Yesterday afternoon I went with my eldest daughter to Walmart here in Vancouver. Across the street is a bargain shop that sells lot of movie set items and other things that are collectible and antique. I have found quite a few good pipes there over the years. I went to the shop while she was in Walmart and looked over the lot they had this time. There were quite a few pipes in the case and most of them while interesting just did not capture my attention. Then I moved a few of them out of the way and underneath was this little P-lip apple. I could tell it was a Pete and an older one because of the thick shank and stem. I held it up to the light and my guess was confirmed. It was a Peterson. It was marked $28 and I offered $25 for it. They accepted the offer and I paid the bill and put the pipe in my pocket. I picked up my daughter and headed home to check it out.

I wiped off the shank with a cotton pad dampened with saliva and found that it was stamped K&P LONDONMADE on the right side of the shank. On the left side it was stamped 215 and A “PETERSON’S PRODUCT” Made In London. So I had found an English made Peterson’s shape 215 pipe. The band was silver and was badly tarnished but I could see from the hallmarks that it was also stamped with English hallmarks. The first was an anchor which told me that the band was made in Birmingham. The second was a reclining lion which is the stamping for Sterling silver. The third mark was hard to see with the grime and tarnish but looked like an animal face in the cartouche. Closer examination would have to wait until I had cleaned up the tarnish.

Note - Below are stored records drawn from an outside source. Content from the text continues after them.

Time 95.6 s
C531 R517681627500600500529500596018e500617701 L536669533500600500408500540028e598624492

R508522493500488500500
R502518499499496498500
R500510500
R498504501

The pipe was in fair shape. The bowl had nicks in the sides in several places as well as a very rough rim. It looked as if it had been hammered about and was damaged. It would require topping to remedy that problem. The bowl had been reamed and was slightly out of round and then smoked again for some time – long enough to build up an uneven cake with most of the cake at the top of the bowl and the bottom of the bowl was bare wood. The silver band was loose and had turned about a quarter turn clockwise. The stem was very tight in the shank – which thankfully had kept the band in place on the pipe. The stem had many bite marks and tooth dents up the shaft from the button for about an inch. It looked as if the individual who had smoked it held it far back in his teeth. Both the underside and topside of the stem were damaged with tooth marks and a series of grooves from a tool. The button itself and the ledge on the underside were in very good shape. The round opening in the button was elongated from years of pipe cleaners.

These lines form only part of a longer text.